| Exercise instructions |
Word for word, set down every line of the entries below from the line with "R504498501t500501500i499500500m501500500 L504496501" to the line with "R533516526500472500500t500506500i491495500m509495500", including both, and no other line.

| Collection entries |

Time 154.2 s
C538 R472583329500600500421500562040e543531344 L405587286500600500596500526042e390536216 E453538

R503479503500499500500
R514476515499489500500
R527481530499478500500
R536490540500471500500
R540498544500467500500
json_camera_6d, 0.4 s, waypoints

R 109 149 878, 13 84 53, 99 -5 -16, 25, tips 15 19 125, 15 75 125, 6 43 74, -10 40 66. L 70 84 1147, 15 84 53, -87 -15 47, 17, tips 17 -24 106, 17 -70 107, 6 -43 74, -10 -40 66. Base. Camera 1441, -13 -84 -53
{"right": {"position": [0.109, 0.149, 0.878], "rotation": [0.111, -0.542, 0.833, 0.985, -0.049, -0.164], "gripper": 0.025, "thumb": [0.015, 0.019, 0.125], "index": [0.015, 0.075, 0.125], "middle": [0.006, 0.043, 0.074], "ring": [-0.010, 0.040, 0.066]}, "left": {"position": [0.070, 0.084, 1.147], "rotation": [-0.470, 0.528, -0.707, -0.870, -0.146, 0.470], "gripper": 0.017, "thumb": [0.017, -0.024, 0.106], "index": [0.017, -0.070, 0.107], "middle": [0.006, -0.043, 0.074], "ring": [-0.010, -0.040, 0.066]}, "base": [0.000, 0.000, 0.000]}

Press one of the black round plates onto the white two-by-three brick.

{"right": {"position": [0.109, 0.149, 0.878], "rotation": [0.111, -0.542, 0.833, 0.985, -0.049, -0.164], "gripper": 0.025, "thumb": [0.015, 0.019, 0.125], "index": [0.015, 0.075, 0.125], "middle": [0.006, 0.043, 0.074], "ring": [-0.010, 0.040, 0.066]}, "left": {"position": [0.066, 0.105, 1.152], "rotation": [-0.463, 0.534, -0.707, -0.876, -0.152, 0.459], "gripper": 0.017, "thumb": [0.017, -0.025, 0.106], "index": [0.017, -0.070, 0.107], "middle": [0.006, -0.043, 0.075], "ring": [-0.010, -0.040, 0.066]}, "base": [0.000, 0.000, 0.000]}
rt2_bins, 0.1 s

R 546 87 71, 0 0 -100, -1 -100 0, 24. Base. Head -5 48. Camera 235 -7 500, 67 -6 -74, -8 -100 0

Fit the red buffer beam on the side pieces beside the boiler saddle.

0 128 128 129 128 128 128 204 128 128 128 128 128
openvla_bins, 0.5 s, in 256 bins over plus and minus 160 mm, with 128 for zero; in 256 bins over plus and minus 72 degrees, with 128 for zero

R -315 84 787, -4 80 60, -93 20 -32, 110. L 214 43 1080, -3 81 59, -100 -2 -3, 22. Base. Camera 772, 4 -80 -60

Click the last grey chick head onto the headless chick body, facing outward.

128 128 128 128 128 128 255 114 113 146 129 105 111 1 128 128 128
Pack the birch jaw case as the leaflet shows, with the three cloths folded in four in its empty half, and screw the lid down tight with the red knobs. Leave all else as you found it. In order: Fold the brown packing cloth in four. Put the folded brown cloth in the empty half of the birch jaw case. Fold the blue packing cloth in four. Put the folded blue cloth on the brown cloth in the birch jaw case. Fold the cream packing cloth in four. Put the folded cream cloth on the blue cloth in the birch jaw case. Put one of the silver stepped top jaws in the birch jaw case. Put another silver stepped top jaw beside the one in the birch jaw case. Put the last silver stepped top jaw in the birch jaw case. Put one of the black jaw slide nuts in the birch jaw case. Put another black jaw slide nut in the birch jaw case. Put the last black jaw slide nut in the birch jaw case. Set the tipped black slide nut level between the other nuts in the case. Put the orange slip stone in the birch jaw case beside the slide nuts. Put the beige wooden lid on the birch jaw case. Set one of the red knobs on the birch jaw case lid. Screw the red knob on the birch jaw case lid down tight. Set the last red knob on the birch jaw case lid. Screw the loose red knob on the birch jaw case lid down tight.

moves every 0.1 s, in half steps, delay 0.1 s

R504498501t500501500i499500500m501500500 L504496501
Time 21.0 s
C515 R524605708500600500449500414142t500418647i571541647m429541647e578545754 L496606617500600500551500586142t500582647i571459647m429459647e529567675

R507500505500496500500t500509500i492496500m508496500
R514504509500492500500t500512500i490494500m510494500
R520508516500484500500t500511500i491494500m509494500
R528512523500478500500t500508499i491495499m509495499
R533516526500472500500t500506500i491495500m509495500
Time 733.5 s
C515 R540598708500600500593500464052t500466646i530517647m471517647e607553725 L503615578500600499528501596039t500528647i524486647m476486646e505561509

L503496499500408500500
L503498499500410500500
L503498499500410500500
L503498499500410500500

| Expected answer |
R504498501t500501500i499500500m501500500 L504496501
Time 21.0 s
C515 R524605708500600500449500414142t500418647i571541647m429541647e578545754 L496606617500600500551500586142t500582647i571459647m429459647e529567675

R507500505500496500500t500509500i492496500m508496500
R514504509500492500500t500512500i490494500m510494500
R520508516500484500500t500511500i491494500m509494500
R528512523500478500500t500508499i491495499m509495499
R533516526500472500500t500506500i491495500m509495500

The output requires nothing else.